From: Robert Haas <robertmhaas(at)gmail(dot)com>
To: Tom Lane <tgl(at)sss(dot)pgh(dot)pa(dot)us>
Cc: Andres Freund <andres(at)anarazel(dot)de>, Masahiko Sawada <sawada(dot)mshk(at)gmail(dot)com>, Kyotaro HORIGUCHI <horiguchi(dot)kyotaro(at)lab(dot)ntt(dot)co(dot)jp>, "Bossart, Nathan" <bossartn(at)amazon(dot)com>, Alvaro Herrera <alvherre(at)2ndquadrant(dot)com>, PostgreSQL-development <pgsql-hackers(at)postgresql(dot)org>
Subject: Re: New vacuum option to do only freezing
Date: 2019-05-02 15:09:10
Message-ID: CA+TgmoZTXfTe8AtLhYMXOGwEF4nMVoZNPsku1Vbg120L1vQRgw@mail.gmail.com
Views: Raw Message | Whole Thread | Download mbox | Resend email
Thread:
Lists: pgsql-hackers

On Tue, Apr 16, 2019 at 4:00 PM Tom Lane <tgl(at)sss(dot)pgh(dot)pa(dot)us> wrote:
> I wrote:
> > I'm thinking that we really need to upgrade vacuum's reporting totals
> > so that it accounts in some more-honest way for pre-existing dead
> > line pointers. The patch as it stands has made the reporting even more
> > confusing, rather than less so.
>
> Here's a couple of ideas about that:
>
> 1. Ignore heap_page_prune's activity altogether, on the grounds that
> it's just random chance that any cleanup done there was done during
> VACUUM and not some preceding DML operation. Make tups_vacuumed
> be the count of dead line pointers removed. The advantage of this
> way is that tups_vacuumed would become independent of previous
> non-VACUUM pruning activity, as well as preceding index-cleanup-disabled
> VACUUMs. But maybe it's hiding too much information.
>
> 2. Have heap_page_prune count, and add to tups_vacuumed, only HOT
> tuples that it deleted entirely. The action of replacing a DEAD
> root tuple with a dead line pointer doesn't count for anything.
> Then also add the count of dead line pointers removed to tups_vacuumed.
>
> Approach #2 is closer to the way we've defined tups_vacuumed up to
> now, but I think it'd be more realistic in cases where previous
> pruning or index-cleanup-disabled vacuums have left lots of dead
> line pointers.
>
> I'm not especially wedded to either of these --- any other ideas?

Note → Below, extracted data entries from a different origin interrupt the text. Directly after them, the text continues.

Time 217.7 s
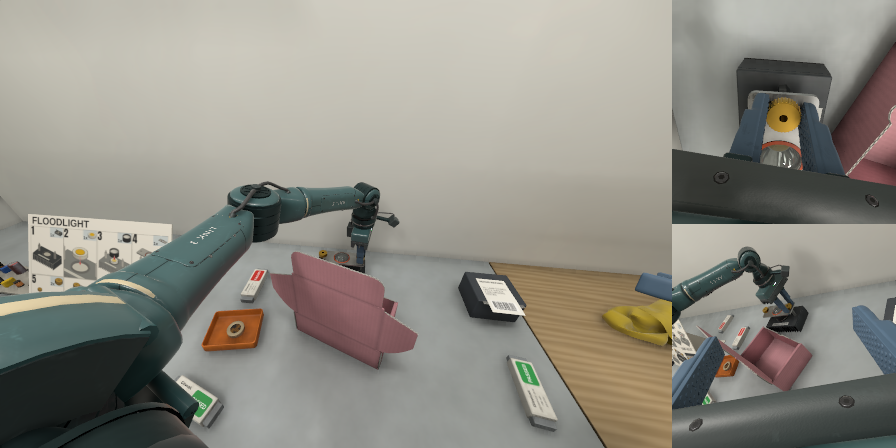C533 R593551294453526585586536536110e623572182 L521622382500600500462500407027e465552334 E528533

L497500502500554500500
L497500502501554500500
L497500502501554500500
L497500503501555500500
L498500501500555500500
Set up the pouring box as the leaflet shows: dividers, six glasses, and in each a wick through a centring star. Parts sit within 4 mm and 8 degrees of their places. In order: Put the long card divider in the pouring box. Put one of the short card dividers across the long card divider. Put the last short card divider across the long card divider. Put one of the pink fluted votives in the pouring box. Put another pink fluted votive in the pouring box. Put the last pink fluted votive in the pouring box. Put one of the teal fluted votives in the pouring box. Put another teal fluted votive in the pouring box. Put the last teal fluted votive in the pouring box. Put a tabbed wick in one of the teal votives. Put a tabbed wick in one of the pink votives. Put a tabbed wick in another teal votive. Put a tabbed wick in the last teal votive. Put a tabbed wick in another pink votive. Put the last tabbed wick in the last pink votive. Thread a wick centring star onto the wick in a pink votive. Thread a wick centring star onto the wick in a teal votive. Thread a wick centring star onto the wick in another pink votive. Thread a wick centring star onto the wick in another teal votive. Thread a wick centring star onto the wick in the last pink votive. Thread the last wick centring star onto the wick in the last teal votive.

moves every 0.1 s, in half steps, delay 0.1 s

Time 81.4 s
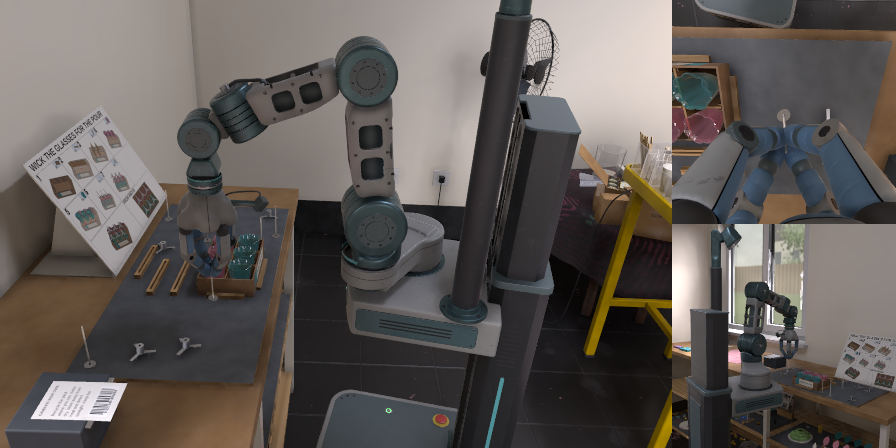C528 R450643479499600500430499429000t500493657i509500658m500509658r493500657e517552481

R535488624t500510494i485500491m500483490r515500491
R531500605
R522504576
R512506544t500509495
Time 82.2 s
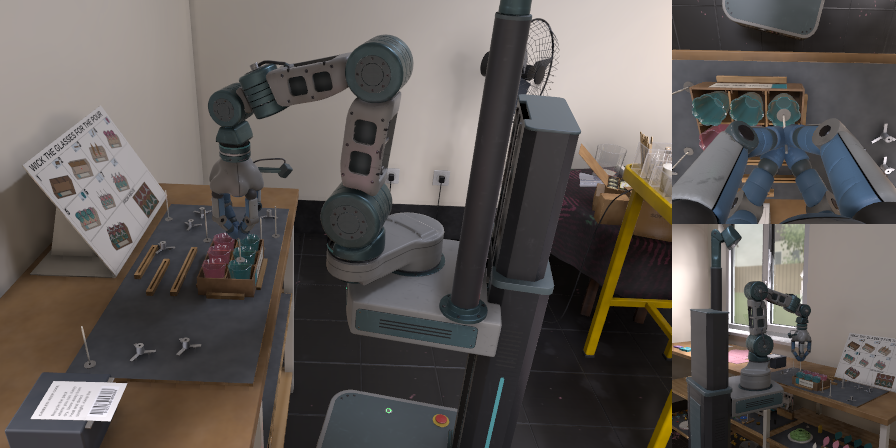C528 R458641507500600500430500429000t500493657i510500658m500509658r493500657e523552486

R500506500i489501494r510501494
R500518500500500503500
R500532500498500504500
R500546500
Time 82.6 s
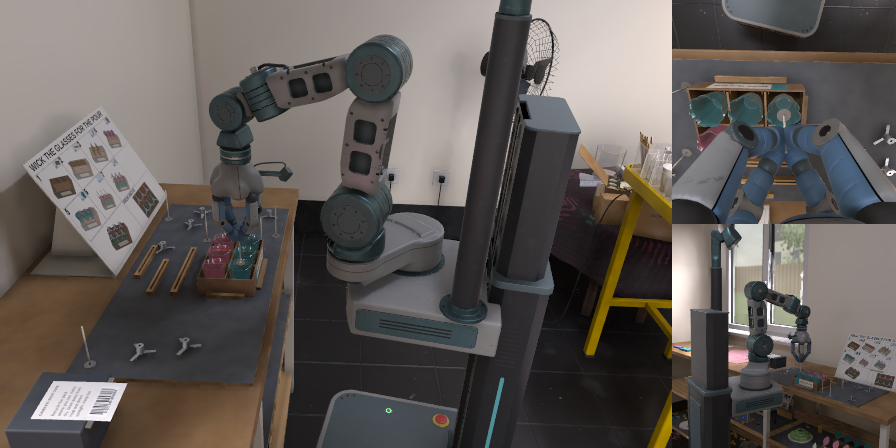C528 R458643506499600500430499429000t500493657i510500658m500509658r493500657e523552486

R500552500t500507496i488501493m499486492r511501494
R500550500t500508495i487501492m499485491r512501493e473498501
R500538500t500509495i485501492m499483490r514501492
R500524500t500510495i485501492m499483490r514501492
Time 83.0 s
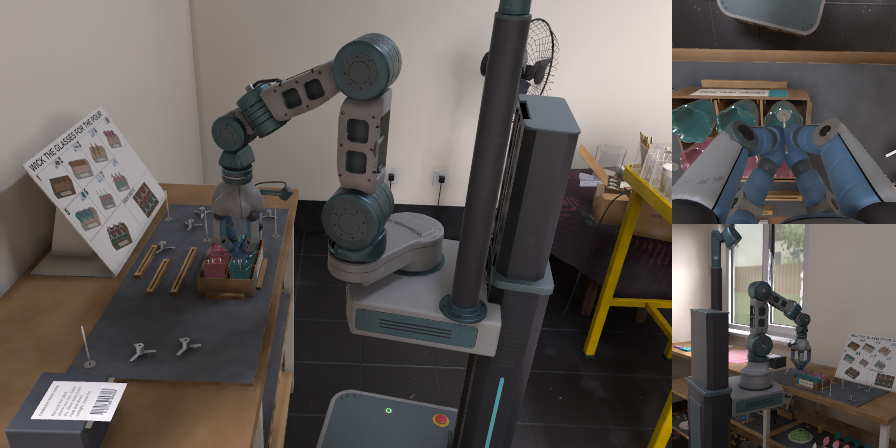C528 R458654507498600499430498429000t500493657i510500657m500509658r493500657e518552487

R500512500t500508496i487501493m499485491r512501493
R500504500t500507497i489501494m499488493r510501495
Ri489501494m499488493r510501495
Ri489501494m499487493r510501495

I think it's almost impossible to have clear reporting here with only
a single counter. There are two clearly-distinct cleanup operations
going on here: (1) removing tuples from pages, and (2) making dead
line pointers unused so that they can be reused for new tuples. They
happen in equal quantity when there are no HOT updates: pruning makes
dead tuples into dead line pointers, and then index vacuuming allows
the dead line pointers to be set unused. But if there are HOT
updates, intermediate tuples in each HOT chain are removed from the
page but the line pointers are directly set to unused, so VACUUM could
remove a lot of tuples but not need to make very many dead line
pointers unused. On the other hand, the opposite could also happen:
maybe lots of single-page HOT-pruning has happened prior to VACUUM, so
VACUUM has lots of dead line pointers to make unused but removes very
few tuples because that's already been done.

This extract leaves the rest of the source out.